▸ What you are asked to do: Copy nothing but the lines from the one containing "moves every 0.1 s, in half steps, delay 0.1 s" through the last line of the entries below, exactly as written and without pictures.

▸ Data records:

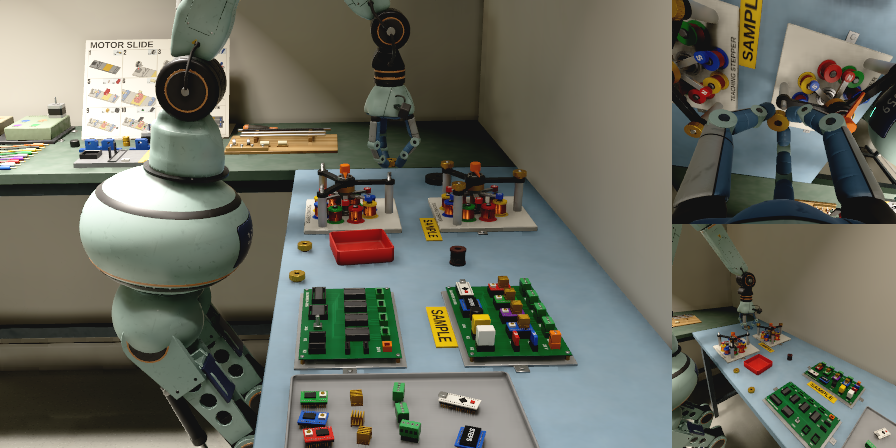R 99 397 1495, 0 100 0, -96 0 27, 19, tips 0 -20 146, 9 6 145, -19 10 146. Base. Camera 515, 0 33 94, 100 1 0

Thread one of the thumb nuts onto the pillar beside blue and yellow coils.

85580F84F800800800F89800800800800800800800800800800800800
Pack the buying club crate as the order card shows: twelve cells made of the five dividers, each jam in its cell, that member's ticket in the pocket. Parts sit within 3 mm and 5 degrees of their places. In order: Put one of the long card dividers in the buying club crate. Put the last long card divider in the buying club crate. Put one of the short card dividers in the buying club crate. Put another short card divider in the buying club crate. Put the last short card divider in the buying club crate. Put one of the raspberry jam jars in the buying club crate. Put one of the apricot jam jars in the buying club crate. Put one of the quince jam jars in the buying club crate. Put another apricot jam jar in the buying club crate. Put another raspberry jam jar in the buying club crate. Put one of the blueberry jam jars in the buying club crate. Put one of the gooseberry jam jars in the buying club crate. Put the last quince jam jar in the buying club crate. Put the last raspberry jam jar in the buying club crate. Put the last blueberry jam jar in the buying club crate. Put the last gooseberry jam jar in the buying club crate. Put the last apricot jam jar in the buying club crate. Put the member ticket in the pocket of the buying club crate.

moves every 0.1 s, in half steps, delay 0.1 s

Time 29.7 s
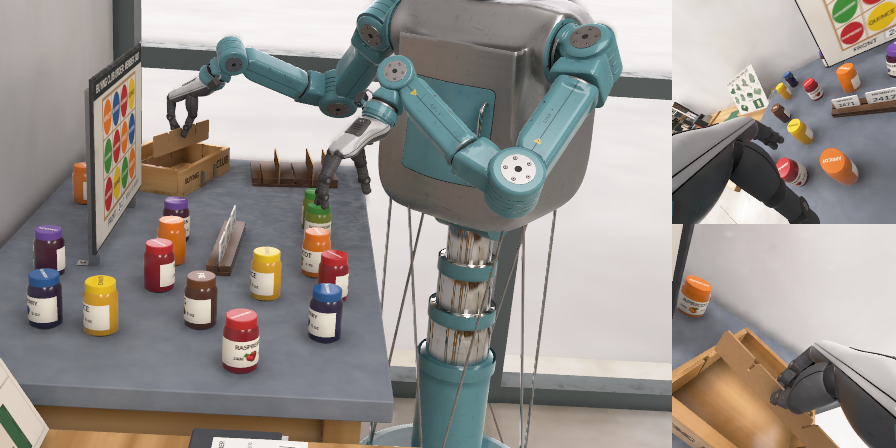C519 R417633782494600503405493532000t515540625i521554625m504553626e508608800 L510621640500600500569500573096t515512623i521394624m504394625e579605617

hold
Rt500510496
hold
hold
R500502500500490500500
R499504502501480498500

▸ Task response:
moves every 0.1 s, in half steps, delay 0.1 s

Time 29.7 s
C519 R417633782494600503405493532000t515540625i521554625m504553626e508608800 L510621640500600500569500573096t515512623i521394624m504394625e579605617

hold
Rt500510496
hold
hold
R500502500500490500500
R499504502501480498500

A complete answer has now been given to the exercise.